The best way to start an AI project? Don’t think about the models
Did you know that 85% of all AI projects fail to reach the production or operation stage? Why is this the case?
It’s very common for businesses to come up with creative ideas to use AI to improve customer experience or simplify workflows. The barrier to success for these projects often resides in the time and resources it takes to get them into development and then into production. But, as we’ve seen with OpenAI’s new ChatGPT, AI can be as entertaining as it can be problematic.
With so many projects failing, or worse, being inaccurate, chances are that many of these companies are making the same mistakes. The following are some tips that will optimize your chances of success.
Start off on the right foot
The process of AI development suffers from poor planning, project management, and engineering problems. Most business leaders today learn about AI from the media, which often describes the value of AI as magic or as something that can be put into production with just a few sprinkles.

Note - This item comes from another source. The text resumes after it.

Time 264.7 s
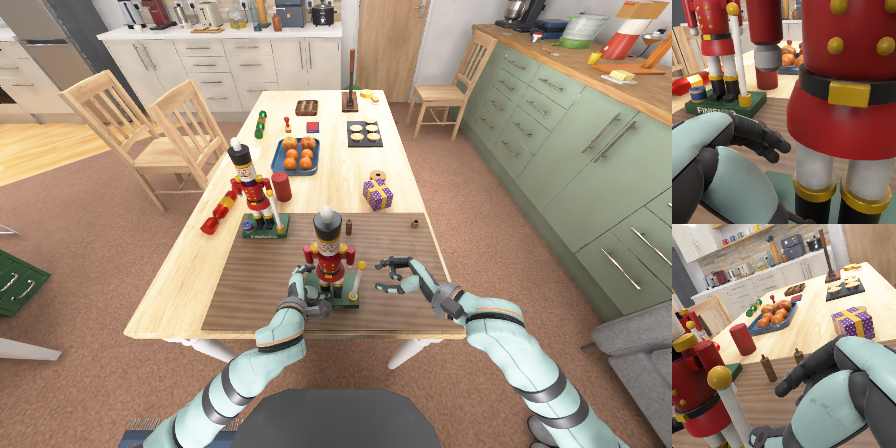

They believe implementing AI can help lower costs, improve margins and boost revenue. With competitors already in motion, it creates AI “FOMO” and executives are pushed to take action quickly despite not having a clear understanding of the overall impact, plan, cost and resources involved in creating a successful and accurate AI project.
With little understanding of the engineering environment, the first logical step should be hiring data scientists to map and plan the challenges that the team may face. However, these data scientists usually have no domain knowledge.

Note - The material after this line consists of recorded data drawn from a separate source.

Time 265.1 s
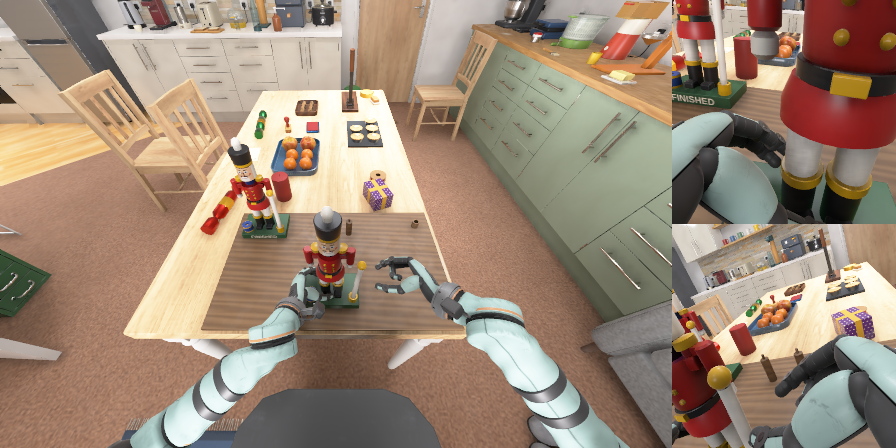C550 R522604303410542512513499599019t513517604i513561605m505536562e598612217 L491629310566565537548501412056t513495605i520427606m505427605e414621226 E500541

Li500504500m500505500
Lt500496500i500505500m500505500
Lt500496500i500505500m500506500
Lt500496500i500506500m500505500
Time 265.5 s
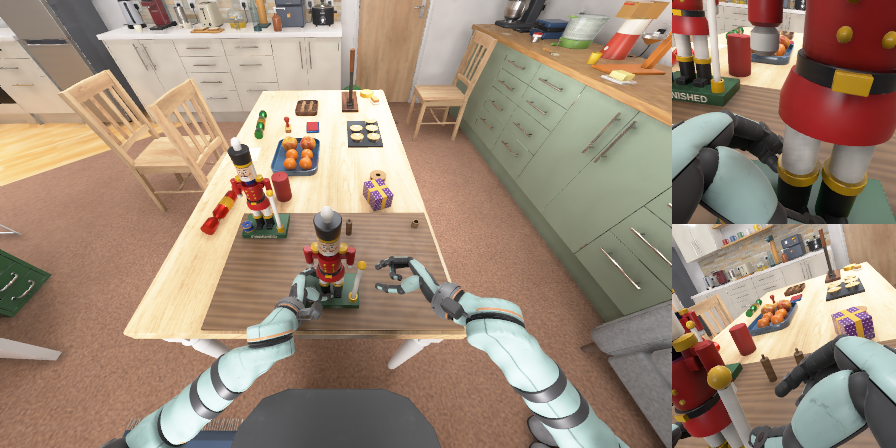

The best way to ensure you are on the correct AI development path is to start your AI project without thinking about the models.
A data scientist entering a new organization with the goal of automating and improving the business will usually try to manually collect enough data to first prove there is value in creating AI. Once a successful proof of concept is made, the team often hits a wall regarding its data management. The organization may not collect, store or manage the data in a way that is “AI friendly.”

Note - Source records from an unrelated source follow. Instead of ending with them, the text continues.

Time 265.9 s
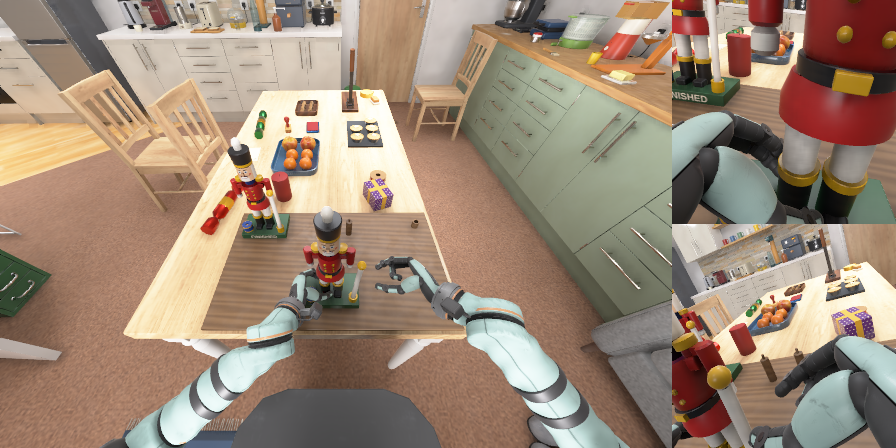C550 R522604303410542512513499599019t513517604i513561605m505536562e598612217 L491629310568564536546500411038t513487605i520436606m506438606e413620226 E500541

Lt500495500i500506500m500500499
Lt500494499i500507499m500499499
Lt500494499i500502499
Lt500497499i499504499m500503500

For example, a factory that wishes to embed smart fault inspection on a production assembly line will be able to demo the AI project pretty fast by using a single camera on a machine for a few minutes. However, for the project to get put into production and be used daily, it must transition the single-camera demo to 500 cameras operating 24/7. This will require many months or even years to bring the value the AI provides in the demo across the finish line.
Executives should, of course, have in mind a clear idea of the problem they want to solve as well as a business case. But the AI core team should include at least three personas, all of which will be equally important for the success of the project: data scientist, data engineer and domain expert.
A data-centric kickoff
While it may sound strange, the first AI project that is successful within an organization should not involve algorithms or fancy AI models. AI is essentially an effort to automate knowledge. Like all automation efforts, it’s good to start by showing the value of a few examples in a manual, slow and non-scalable manner.
In the kickoff, the data engineer will create a few cases using data and the domain expert will transform these case studies into examples. This step exposes the core of the AI process. The business will have raw data and a goal, and then they will want to get an example, which is the output data as it is ideally imagined.
This process is called data development, and the approach is data-centric by nature since no modeling is involved. This approach has many advantages over the model-first approach, such as
- it requires less investment;
- it utilizes the organization’s strengths (process, data, domain expertise);
- it is faster; and
- it lowers risk.
Once a few examples are completed manually, the business can start planning the AI’s path to production.